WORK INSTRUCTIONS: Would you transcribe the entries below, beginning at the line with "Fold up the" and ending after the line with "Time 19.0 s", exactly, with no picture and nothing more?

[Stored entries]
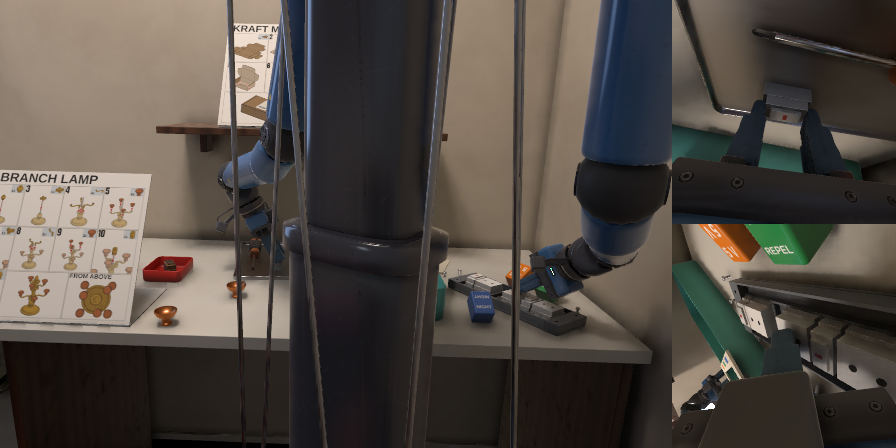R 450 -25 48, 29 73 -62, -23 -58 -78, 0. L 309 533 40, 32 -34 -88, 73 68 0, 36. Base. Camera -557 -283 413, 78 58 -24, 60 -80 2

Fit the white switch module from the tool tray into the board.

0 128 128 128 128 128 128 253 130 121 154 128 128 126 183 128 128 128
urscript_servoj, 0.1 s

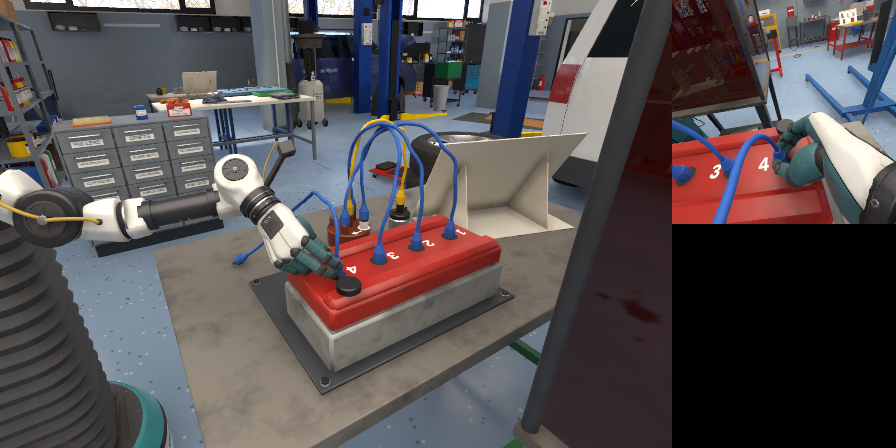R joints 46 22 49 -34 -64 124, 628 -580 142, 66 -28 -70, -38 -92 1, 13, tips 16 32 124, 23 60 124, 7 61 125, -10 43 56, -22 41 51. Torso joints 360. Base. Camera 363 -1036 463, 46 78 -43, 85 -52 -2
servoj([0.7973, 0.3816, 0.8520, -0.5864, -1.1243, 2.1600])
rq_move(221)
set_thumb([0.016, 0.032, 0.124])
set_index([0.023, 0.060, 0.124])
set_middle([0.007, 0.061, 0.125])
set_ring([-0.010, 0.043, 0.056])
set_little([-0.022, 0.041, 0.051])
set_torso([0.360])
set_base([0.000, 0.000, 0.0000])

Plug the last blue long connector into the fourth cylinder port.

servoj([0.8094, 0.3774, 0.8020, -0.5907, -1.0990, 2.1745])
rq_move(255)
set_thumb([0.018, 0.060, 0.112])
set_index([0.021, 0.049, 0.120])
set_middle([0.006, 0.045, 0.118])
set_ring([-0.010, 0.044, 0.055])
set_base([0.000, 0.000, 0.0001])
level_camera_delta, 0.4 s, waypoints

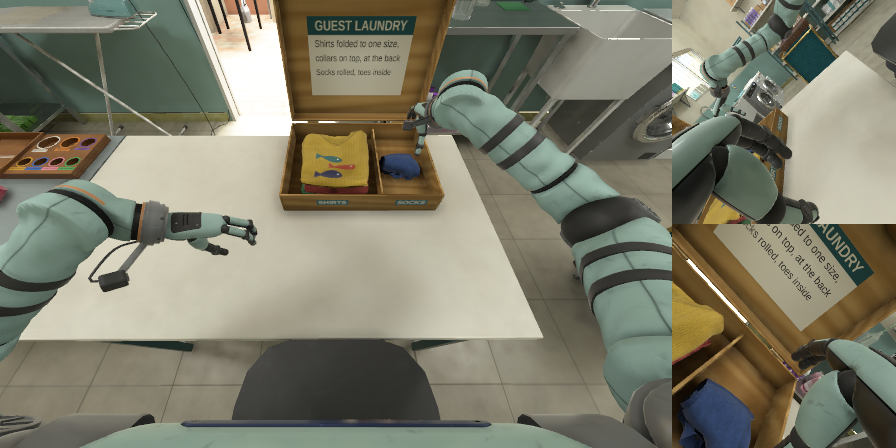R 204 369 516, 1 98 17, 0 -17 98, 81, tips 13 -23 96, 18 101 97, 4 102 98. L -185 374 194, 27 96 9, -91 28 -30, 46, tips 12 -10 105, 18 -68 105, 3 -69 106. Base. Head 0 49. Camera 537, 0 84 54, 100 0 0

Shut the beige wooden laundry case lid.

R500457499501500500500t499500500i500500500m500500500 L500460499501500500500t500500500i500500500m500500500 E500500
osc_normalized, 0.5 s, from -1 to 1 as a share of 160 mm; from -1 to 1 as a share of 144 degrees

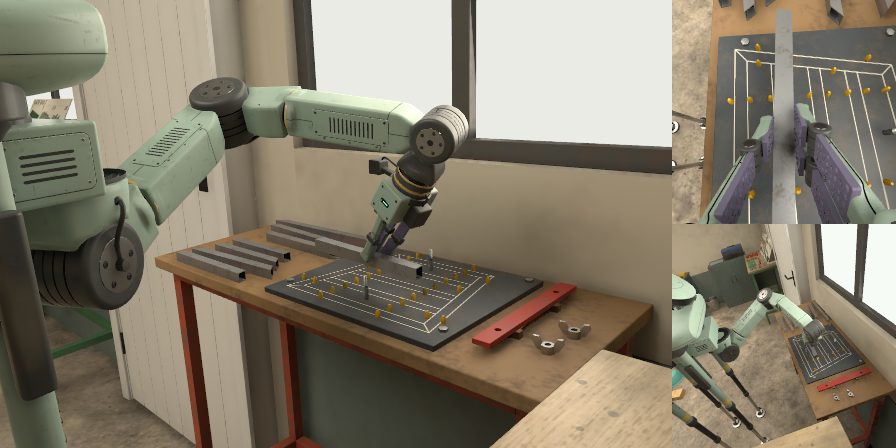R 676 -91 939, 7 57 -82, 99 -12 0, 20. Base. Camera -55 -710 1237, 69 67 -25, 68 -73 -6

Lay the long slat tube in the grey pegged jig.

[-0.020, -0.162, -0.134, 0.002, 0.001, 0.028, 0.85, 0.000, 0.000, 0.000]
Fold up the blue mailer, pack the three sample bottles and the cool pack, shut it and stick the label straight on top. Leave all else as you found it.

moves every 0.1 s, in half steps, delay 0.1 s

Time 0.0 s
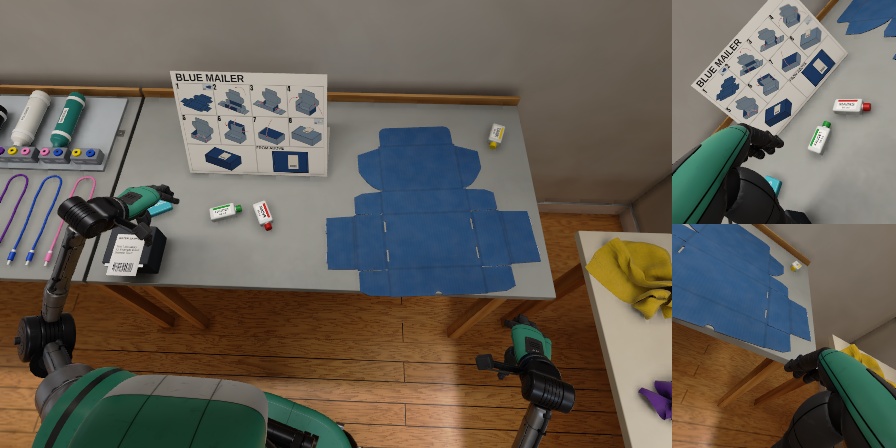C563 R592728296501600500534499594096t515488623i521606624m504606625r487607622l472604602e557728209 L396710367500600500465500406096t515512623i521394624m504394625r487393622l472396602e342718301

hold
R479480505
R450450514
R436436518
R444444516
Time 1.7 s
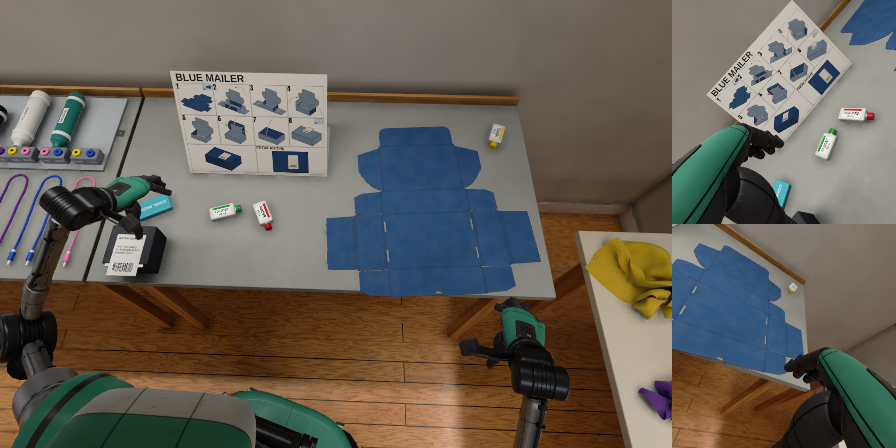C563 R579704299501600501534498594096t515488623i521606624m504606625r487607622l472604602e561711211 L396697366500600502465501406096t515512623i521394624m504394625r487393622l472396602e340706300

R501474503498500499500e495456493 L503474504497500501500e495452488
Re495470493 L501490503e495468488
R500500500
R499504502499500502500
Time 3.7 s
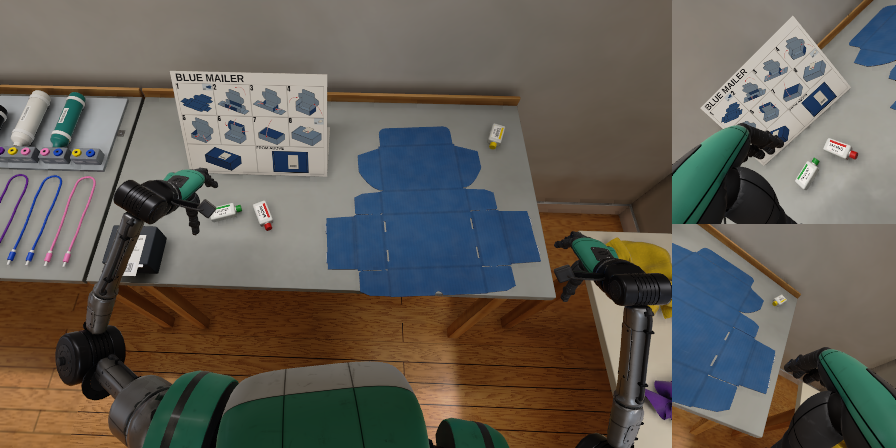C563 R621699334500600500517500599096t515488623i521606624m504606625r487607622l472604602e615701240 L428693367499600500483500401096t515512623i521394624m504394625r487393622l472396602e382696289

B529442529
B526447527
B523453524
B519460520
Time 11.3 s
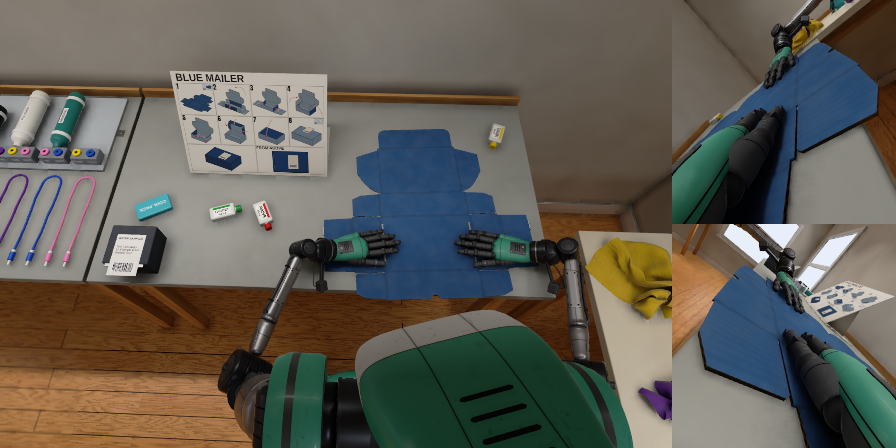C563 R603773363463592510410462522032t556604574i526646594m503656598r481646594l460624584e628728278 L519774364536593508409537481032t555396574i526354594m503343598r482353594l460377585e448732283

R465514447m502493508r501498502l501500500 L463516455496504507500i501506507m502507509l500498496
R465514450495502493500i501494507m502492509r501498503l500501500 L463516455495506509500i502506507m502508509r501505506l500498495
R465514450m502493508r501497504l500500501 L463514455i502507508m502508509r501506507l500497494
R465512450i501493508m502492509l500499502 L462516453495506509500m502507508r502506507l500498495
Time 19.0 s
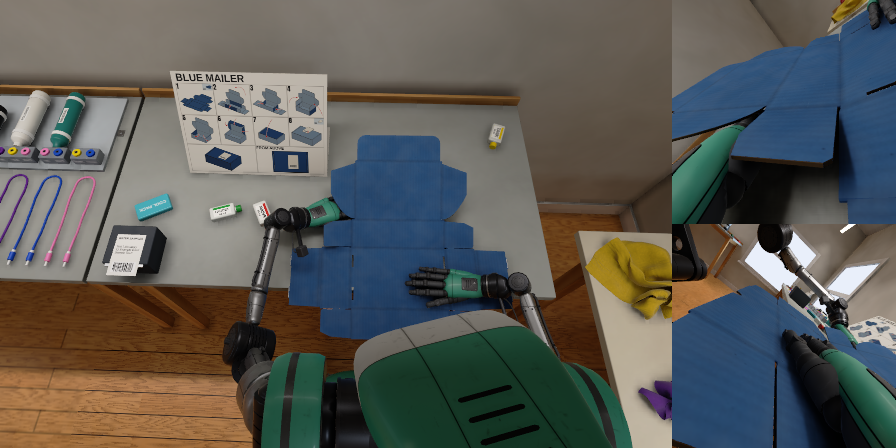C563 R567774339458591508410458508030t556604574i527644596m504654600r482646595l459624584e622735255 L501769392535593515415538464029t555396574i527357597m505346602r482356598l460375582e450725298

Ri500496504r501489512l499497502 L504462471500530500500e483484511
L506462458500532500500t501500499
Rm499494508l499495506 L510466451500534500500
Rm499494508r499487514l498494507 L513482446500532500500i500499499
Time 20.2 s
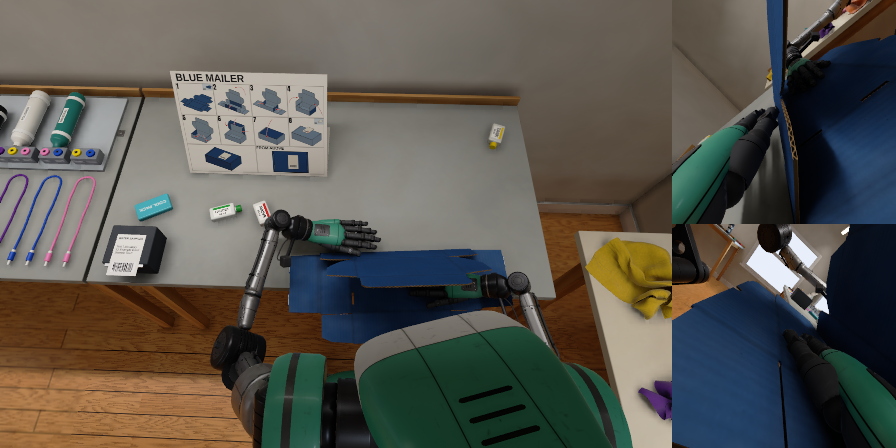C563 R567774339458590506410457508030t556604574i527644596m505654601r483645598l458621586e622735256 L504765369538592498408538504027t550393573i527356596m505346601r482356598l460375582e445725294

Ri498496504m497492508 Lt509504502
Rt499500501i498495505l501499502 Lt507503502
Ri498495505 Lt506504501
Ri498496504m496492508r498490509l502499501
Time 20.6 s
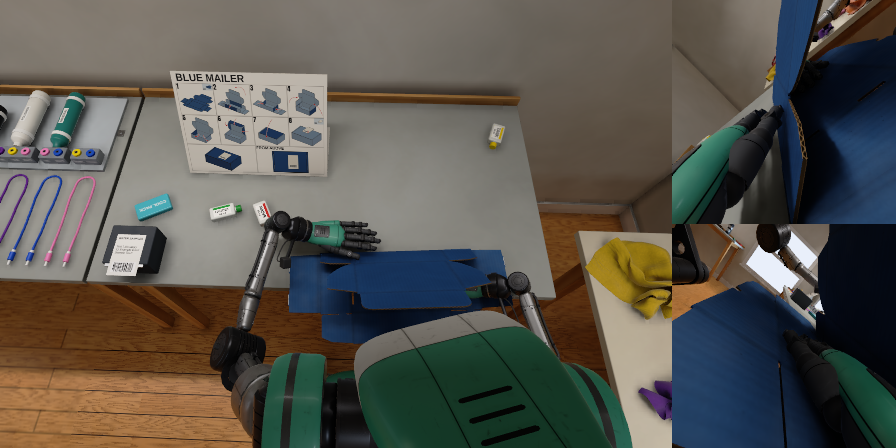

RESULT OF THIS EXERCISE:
Fold up the blue mailer, pack the three sample bottles and the cool pack, shut it and stick the label straight on top. Leave all else as you found it.

moves every 0.1 s, in half steps, delay 0.1 s

Time 0.0 s
C563 R592728296501600500534499594096t515488623i521606624m504606625r487607622l472604602e557728209 L396710367500600500465500406096t515512623i521394624m504394625r487393622l472396602e342718301

hold
R479480505
R450450514
R436436518
R444444516
Time 1.7 s
C563 R579704299501600501534498594096t515488623i521606624m504606625r487607622l472604602e561711211 L396697366500600502465501406096t515512623i521394624m504394625r487393622l472396602e340706300

R501474503498500499500e495456493 L503474504497500501500e495452488
Re495470493 L501490503e495468488
R500500500
R499504502499500502500
Time 3.7 s
C563 R621699334500600500517500599096t515488623i521606624m504606625r487607622l472604602e615701240 L428693367499600500483500401096t515512623i521394624m504394625r487393622l472396602e382696289

B529442529
B526447527
B523453524
B519460520
Time 11.3 s
C563 R603773363463592510410462522032t556604574i526646594m503656598r481646594l460624584e628728278 L519774364536593508409537481032t555396574i526354594m503343598r482353594l460377585e448732283

R465514447m502493508r501498502l501500500 L463516455496504507500i501506507m502507509l500498496
R465514450495502493500i501494507m502492509r501498503l500501500 L463516455495506509500i502506507m502508509r501505506l500498495
R465514450m502493508r501497504l500500501 L463514455i502507508m502508509r501506507l500497494
R465512450i501493508m502492509l500499502 L462516453495506509500m502507508r502506507l500498495
Time 19.0 s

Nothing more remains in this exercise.